Based on these observations, we decided to express Log Kow of each constituent as superior at the lower value obtained with the 4 QSARs used for the predictions. The lowest values have been obtained with MiLogP and MLOGP models.

The results are presented in the table below:

 

Chemical name (IUPAC)	Lowest value of Log Kow
di((Z)-octadec-9-en-1-yl) phosphonate	9.5
(Z)-octadec-9-en-1-yl octadecyl phosphonate	9.6
Methyl ((9Z,12Z)-octadeca-9,12-dien-1-yl) phosphonate	5.19
Methyl hexadecyl phosphonate	5.71
(Z)-methyl octadec-9-en-1-yl phosphonate	6.19
Methyl octadecyl phosphonate	5.85
(Z)-octadec-9-en-1-yl ((9Z,12Z)-octadeca-9,12-dien-1-yl) phosphonate	9.41
diOctadecyl phosphonate	9.7
Octadecyl undecyl phosphonate	8.4
(Z)-octadec-9-en-1-ol	5.76

 

 

 

Conclusions:

The test item possess a log Kow higher than 5.19.
The test item is considered to possess a potential for bioaccumulation

Executive summary:

Due to the test item nature (UVCB), QSAR estimation for the partition coefficient were done according to "Guidance on information requirements and chemical safety assessment Chapter R.6: QSARs and grouping of chemicals".

Indeed, experimental determination of this endpoint is considered to not be technically feasible. The recognised guidelines are relevant for pure substances or for multi consituents substances for which all the compounds can be quantified by an analytical method.

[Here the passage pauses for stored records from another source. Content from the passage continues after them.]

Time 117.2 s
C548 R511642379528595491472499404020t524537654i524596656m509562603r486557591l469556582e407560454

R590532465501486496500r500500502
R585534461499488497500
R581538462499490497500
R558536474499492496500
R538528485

Four Qsar and six models were used for the estimation of Log Kow for each consituents of the test item. The results obtained were used in a weight of evidence approach to estimate the lowest value of test item Log Kow.

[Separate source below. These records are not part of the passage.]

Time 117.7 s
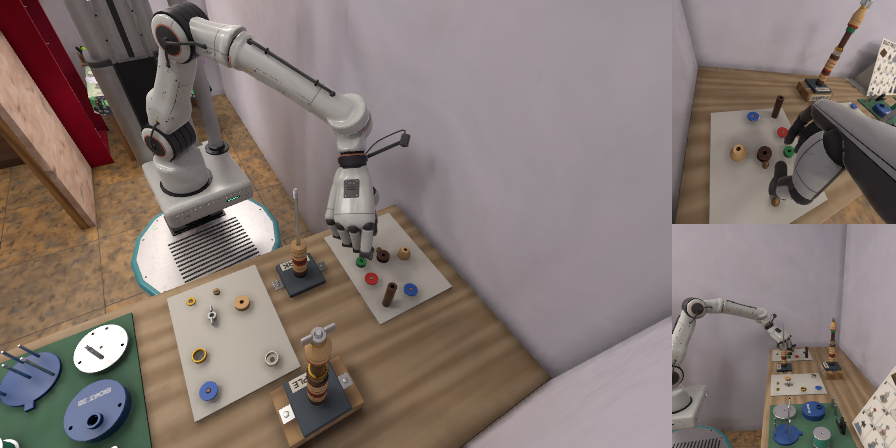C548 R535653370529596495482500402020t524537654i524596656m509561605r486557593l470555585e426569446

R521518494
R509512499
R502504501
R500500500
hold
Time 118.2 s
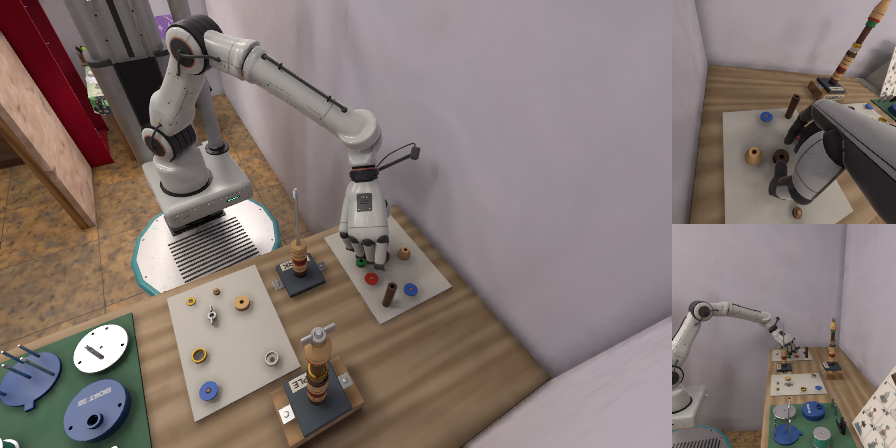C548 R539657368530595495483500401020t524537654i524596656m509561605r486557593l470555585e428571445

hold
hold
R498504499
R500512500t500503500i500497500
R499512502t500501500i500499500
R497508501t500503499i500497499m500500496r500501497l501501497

The test item possess a log Kow higher than 5.19.

The test item is considered to possess a potential for bioaccumulation

Description of key information

The log Kow was determined by Qsar in a weight of evidence approach based on four programs and six models.

Key value for chemical safety assessment

Log Kow (Log Pow):

5.19

at the temperature of:

20 °C

Additional information

Recognised Qsars were used to estimate the partition coefficient of the test item.

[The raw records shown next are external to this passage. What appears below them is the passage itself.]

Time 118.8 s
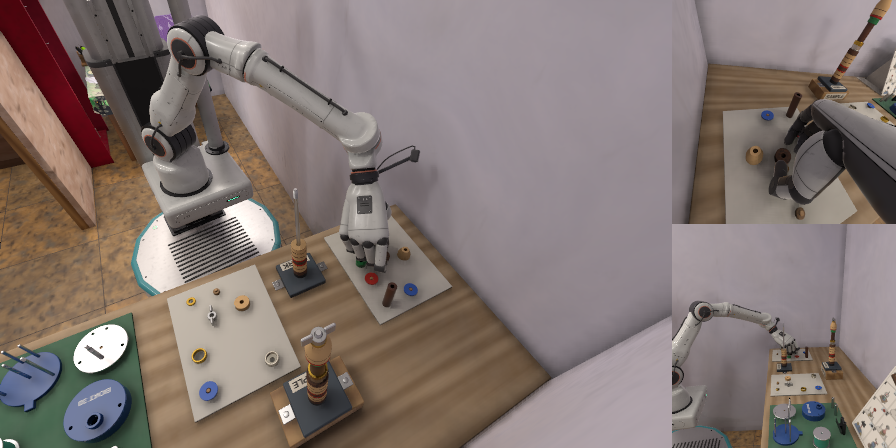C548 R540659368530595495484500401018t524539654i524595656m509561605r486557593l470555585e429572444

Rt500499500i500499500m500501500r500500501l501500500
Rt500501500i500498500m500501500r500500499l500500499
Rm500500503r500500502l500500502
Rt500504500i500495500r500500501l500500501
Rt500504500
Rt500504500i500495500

The validity of all the programs used cannot be demonstrated for each constituents of the test item. So the results obtained are used in a weight of evidence approach to estimate the log of the partition coefficient.

In order to use a protective approach, only the lowest Log Kow value of each constituent is estimated. Indeed, the uncertainties of the predictions are due to the high values obtained which are not included in the validity set of the models used.

The values obtained for each constituent of the test item are higher than 5.19. So the test item is considered to possess a potential for bioaccumulation.